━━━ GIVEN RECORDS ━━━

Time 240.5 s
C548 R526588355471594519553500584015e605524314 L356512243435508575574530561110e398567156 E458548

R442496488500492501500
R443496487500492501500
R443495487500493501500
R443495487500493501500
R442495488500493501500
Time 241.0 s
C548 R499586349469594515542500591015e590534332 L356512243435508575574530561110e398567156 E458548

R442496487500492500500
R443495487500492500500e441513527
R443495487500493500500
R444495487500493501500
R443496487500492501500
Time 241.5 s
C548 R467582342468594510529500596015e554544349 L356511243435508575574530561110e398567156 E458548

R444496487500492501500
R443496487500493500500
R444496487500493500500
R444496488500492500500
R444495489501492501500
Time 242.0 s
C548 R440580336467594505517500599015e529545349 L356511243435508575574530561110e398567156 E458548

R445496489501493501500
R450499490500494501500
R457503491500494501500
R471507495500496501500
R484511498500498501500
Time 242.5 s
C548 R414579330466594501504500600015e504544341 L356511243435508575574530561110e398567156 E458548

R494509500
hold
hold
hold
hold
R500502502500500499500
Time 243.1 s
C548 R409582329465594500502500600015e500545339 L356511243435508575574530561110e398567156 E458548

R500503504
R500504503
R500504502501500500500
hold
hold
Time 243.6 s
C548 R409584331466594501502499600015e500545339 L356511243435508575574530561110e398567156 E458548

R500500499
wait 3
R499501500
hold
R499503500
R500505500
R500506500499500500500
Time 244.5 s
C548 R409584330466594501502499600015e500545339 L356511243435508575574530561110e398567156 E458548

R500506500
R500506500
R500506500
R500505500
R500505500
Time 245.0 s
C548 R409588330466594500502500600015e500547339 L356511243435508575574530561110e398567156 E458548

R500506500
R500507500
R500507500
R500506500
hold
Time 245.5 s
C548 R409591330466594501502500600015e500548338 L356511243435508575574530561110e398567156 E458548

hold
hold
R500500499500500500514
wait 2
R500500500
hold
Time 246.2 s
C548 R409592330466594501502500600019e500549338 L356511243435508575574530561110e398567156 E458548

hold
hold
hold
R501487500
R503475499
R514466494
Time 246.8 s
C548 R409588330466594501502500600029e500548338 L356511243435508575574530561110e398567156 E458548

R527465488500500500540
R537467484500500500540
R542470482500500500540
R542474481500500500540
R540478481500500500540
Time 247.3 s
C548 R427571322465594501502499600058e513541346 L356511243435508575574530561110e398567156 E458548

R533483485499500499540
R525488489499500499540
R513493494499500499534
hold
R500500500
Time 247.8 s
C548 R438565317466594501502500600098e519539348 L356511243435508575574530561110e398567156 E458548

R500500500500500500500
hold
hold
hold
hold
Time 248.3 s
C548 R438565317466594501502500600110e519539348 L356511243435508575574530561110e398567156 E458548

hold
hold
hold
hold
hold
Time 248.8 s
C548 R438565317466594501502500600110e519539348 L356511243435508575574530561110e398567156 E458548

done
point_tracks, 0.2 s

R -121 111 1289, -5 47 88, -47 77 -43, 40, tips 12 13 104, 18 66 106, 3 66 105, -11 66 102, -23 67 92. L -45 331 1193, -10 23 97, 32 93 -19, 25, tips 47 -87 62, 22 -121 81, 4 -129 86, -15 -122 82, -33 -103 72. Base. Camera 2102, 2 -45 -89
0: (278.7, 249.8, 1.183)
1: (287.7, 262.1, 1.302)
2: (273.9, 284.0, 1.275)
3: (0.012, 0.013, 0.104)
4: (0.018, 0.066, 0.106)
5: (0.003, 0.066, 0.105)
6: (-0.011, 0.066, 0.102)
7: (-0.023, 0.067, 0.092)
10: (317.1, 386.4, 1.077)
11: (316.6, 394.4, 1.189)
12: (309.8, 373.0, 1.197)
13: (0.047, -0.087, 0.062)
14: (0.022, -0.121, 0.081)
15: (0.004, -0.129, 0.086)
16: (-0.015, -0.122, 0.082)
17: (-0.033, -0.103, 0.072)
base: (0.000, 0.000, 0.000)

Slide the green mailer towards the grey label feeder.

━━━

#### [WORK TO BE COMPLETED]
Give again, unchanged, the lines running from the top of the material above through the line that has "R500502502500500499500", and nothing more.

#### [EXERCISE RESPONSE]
Time 240.5 s
C548 R526588355471594519553500584015e605524314 L356512243435508575574530561110e398567156 E458548

R442496488500492501500
R443496487500492501500
R443495487500493501500
R443495487500493501500
R442495488500493501500
Time 241.0 s
C548 R499586349469594515542500591015e590534332 L356512243435508575574530561110e398567156 E458548

R442496487500492500500
R443495487500492500500e441513527
R443495487500493500500
R444495487500493501500
R443496487500492501500
Time 241.5 s
C548 R467582342468594510529500596015e554544349 L356511243435508575574530561110e398567156 E458548

R444496487500492501500
R443496487500493500500
R444496487500493500500
R444496488500492500500
R444495489501492501500
Time 242.0 s
C548 R440580336467594505517500599015e529545349 L356511243435508575574530561110e398567156 E458548

R445496489501493501500
R450499490500494501500
R457503491500494501500
R471507495500496501500
R484511498500498501500
Time 242.5 s
C548 R414579330466594501504500600015e504544341 L356511243435508575574530561110e398567156 E458548

R494509500
hold
hold
hold
hold
R500502502500500499500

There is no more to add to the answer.